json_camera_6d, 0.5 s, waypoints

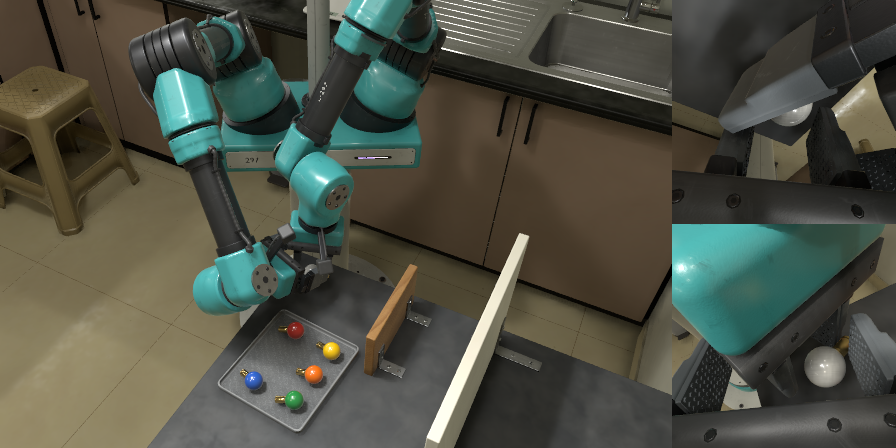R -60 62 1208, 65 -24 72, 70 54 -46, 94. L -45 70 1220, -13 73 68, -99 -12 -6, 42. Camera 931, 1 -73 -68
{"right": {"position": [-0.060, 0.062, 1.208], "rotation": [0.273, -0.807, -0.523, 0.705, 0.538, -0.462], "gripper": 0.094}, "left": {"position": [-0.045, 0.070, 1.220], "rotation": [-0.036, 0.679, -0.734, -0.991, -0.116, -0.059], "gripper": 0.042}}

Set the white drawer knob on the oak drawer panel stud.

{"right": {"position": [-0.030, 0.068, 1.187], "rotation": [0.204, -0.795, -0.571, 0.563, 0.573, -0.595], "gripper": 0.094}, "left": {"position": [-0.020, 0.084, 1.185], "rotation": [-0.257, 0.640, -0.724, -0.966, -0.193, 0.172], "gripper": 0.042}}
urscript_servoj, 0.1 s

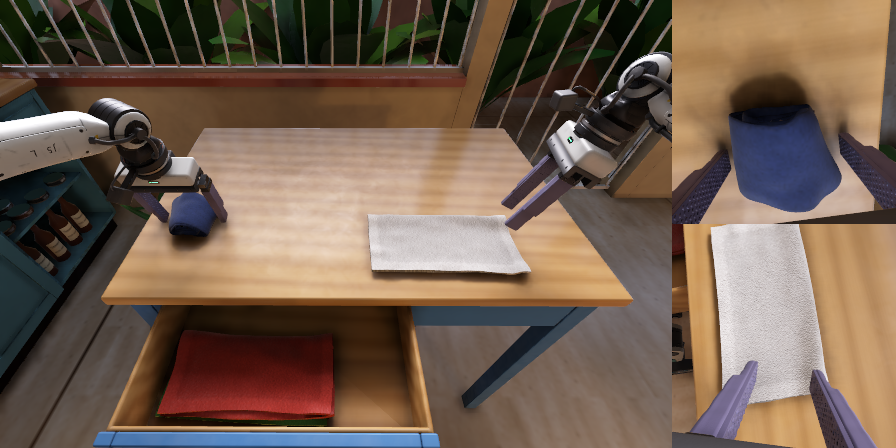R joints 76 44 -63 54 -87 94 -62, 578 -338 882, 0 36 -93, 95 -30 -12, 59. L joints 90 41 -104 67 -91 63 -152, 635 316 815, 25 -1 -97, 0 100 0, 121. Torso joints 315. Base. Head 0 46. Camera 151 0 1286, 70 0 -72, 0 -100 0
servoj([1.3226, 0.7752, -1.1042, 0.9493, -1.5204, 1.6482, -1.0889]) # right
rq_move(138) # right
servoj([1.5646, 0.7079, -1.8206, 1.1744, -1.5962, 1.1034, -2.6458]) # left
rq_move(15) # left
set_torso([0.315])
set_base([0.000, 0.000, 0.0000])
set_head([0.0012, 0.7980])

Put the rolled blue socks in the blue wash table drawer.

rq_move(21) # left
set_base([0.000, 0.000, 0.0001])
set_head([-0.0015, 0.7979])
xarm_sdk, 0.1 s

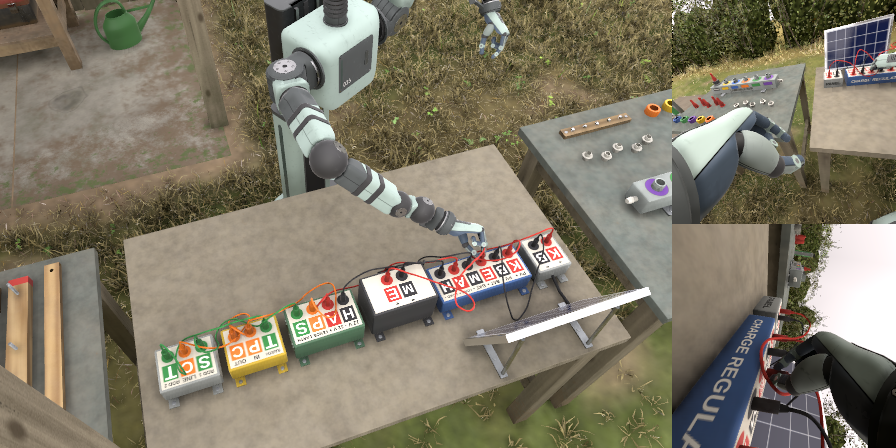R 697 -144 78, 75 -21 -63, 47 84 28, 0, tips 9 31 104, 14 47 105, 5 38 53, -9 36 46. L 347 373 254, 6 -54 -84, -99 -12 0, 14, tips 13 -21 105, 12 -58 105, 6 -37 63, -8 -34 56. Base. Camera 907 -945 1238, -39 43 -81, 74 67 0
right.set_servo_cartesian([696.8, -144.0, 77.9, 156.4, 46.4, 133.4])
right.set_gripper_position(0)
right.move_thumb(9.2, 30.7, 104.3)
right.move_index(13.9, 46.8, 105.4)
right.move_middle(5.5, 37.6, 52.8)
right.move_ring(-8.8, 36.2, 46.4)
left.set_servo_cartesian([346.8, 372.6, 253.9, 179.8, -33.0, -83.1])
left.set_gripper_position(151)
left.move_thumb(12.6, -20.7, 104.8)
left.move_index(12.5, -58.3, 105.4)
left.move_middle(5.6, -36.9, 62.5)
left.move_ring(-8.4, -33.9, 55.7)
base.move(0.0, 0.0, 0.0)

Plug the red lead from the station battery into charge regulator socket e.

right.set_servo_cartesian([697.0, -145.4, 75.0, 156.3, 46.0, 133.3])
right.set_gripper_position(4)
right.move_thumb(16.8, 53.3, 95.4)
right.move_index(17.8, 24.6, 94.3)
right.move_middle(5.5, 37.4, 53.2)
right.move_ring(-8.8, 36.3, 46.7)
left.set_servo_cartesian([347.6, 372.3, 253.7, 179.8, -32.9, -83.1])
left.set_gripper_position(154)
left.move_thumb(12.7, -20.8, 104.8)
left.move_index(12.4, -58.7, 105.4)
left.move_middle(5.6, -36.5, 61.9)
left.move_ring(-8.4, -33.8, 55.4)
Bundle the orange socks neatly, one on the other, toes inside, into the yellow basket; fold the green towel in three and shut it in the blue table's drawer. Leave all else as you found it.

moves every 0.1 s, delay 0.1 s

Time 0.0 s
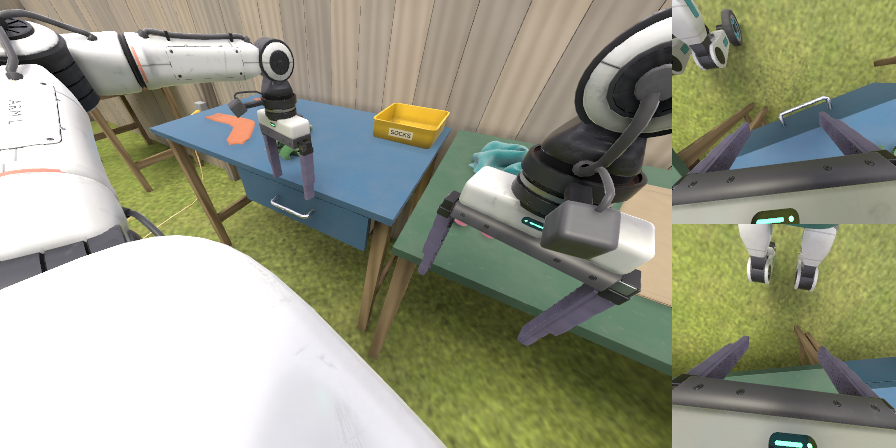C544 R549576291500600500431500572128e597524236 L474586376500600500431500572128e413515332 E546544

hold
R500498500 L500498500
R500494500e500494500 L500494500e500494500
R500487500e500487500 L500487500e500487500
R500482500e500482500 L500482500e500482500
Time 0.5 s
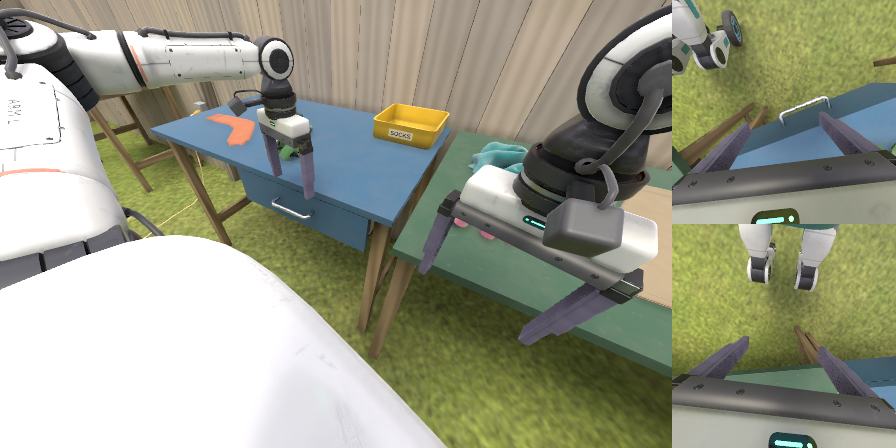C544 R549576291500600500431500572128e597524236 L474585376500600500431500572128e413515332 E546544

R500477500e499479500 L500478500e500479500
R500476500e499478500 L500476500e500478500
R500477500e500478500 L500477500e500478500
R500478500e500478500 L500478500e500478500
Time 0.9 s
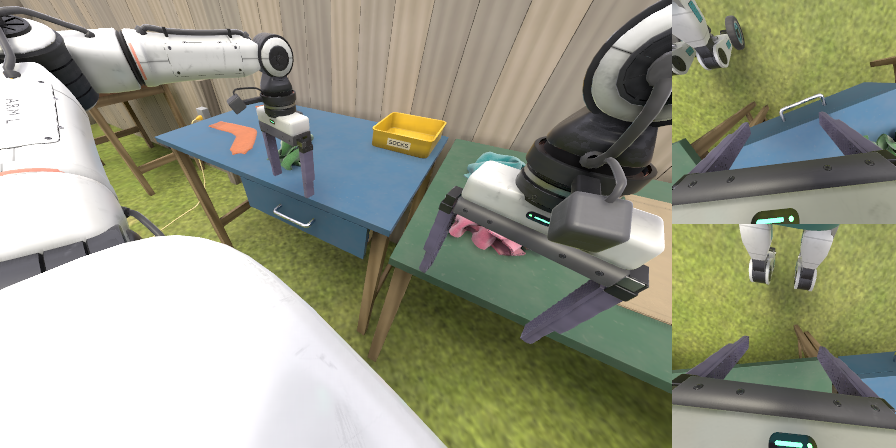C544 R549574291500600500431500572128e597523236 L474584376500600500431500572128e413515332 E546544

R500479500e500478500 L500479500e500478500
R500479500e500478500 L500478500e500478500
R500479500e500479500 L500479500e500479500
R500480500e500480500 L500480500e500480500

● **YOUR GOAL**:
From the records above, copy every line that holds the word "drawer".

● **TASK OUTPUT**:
Set the white drawer knob on the oak drawer panel stud.
Put the rolled blue socks in the blue wash table drawer.
Bundle the orange socks neatly, one on the other, toes inside, into the yellow basket; fold the green towel in three and shut it in the blue table's drawer. Leave all else as you found it.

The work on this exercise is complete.